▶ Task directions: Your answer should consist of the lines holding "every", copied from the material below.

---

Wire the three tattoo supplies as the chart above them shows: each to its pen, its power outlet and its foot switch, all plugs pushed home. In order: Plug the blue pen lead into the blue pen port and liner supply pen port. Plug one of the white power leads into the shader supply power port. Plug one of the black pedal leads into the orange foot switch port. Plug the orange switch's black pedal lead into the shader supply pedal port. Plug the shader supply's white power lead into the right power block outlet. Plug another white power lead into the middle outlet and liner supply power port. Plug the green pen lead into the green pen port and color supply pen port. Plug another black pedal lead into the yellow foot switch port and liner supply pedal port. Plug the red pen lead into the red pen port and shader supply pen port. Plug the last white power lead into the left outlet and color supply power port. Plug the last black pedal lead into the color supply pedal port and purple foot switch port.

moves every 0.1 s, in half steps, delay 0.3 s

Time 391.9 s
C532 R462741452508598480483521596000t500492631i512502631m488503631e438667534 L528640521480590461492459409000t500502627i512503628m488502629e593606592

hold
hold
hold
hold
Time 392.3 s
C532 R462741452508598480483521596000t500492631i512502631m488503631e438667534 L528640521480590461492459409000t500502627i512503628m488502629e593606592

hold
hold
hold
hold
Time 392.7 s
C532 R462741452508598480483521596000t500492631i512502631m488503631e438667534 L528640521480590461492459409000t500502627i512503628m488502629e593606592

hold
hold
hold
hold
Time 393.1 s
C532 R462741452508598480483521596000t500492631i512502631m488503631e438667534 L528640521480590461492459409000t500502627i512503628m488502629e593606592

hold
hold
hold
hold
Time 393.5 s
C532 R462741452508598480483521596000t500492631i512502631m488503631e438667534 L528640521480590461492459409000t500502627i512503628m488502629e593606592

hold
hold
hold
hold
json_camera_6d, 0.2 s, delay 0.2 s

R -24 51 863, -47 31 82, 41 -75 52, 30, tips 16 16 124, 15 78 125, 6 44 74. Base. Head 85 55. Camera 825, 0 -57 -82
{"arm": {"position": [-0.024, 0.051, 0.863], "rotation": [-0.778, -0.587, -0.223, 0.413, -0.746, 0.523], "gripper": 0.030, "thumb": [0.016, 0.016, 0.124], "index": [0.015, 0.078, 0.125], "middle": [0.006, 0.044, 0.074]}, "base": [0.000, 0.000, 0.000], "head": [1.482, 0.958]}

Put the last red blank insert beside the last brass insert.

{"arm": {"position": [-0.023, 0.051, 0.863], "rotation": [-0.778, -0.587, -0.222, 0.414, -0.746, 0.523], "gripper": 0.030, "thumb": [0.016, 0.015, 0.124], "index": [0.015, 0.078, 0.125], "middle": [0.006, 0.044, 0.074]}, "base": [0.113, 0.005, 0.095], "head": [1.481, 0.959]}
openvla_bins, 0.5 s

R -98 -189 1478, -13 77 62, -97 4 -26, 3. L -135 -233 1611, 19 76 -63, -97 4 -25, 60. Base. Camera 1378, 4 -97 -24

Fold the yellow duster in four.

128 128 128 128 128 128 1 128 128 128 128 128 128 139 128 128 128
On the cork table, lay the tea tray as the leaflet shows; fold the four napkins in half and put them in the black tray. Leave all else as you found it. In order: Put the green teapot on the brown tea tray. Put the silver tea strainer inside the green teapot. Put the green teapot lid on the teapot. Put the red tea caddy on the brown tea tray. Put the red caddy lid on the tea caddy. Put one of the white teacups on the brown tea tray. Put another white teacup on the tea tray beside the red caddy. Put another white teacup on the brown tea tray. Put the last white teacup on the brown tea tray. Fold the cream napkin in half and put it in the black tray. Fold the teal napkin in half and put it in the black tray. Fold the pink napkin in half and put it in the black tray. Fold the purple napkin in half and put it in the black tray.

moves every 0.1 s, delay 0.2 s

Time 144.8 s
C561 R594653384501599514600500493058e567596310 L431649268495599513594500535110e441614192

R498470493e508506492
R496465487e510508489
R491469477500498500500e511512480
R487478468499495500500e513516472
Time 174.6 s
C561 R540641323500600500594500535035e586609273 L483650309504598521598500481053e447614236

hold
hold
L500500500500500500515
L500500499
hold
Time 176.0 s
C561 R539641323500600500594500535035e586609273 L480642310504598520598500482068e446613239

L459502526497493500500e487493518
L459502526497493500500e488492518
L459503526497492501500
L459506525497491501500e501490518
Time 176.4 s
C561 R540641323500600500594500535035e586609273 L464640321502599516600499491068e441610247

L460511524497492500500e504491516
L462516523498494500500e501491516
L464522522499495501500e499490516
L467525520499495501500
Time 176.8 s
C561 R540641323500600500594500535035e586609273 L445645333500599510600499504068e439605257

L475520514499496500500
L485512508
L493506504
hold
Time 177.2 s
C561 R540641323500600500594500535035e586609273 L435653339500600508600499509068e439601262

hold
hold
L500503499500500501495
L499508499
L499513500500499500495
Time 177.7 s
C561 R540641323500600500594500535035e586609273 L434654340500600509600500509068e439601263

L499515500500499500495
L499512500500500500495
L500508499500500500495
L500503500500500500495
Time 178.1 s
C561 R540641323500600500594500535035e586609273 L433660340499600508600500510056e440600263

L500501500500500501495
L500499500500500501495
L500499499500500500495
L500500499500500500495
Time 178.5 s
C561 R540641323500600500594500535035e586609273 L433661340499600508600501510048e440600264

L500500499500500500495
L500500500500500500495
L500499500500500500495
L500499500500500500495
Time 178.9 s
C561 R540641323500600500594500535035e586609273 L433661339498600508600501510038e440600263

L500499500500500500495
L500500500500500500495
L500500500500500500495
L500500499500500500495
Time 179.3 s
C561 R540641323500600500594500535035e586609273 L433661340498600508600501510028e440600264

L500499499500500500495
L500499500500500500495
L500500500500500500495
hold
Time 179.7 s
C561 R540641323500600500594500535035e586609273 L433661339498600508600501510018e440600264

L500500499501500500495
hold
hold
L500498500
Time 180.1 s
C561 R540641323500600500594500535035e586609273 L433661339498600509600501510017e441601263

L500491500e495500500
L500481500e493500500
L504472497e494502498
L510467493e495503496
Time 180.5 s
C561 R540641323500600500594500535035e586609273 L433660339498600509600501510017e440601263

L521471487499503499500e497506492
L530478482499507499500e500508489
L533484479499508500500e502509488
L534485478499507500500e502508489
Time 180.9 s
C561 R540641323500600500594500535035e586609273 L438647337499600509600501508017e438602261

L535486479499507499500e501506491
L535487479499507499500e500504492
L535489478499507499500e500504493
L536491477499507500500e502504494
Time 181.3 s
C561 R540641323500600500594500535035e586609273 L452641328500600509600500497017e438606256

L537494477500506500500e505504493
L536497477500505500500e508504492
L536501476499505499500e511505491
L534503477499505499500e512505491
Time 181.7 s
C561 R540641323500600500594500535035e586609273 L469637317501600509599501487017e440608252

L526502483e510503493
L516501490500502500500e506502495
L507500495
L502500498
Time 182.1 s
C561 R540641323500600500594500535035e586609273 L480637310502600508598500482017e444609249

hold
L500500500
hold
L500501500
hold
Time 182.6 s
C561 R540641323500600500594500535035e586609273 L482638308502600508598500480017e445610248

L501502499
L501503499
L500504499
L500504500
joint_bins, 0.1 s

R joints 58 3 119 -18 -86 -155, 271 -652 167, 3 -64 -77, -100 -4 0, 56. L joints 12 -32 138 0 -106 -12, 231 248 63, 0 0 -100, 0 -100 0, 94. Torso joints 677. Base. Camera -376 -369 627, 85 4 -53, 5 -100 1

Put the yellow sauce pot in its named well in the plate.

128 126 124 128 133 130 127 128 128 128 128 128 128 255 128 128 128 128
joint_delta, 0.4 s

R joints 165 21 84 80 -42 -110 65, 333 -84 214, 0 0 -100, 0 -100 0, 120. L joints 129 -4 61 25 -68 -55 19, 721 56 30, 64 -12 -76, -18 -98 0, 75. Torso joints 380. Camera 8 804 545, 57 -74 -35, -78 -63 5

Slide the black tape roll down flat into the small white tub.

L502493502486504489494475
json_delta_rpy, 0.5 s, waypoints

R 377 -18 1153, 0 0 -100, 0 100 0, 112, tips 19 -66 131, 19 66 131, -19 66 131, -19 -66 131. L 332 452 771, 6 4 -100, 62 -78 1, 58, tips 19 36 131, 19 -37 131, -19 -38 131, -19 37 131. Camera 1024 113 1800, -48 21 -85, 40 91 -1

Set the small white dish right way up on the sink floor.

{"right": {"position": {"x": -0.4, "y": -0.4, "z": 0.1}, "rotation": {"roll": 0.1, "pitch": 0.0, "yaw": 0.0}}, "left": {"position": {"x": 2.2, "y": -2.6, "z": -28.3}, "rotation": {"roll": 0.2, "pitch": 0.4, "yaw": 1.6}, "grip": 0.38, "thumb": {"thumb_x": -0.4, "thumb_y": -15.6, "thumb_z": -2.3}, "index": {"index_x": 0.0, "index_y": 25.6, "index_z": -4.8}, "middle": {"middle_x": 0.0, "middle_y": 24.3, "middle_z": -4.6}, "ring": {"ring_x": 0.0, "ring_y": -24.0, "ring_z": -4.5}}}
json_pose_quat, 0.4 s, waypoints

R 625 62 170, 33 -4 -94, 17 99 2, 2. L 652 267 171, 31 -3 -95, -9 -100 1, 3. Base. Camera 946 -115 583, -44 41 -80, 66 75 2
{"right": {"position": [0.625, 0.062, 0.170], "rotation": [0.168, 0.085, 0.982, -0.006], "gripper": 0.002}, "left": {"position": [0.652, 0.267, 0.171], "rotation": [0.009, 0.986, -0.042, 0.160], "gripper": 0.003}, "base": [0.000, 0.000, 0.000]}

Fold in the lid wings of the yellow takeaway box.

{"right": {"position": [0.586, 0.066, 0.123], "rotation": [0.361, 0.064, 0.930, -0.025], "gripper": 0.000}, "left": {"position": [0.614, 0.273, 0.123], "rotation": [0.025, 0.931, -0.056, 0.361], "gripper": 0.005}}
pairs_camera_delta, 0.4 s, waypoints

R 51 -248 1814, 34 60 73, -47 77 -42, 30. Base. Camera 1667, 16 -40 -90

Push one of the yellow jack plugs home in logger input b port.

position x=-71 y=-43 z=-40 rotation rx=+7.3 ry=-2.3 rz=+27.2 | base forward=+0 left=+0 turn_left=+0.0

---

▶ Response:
moves every 0.1 s, in half steps, delay 0.3 s
moves every 0.1 s, delay 0.2 s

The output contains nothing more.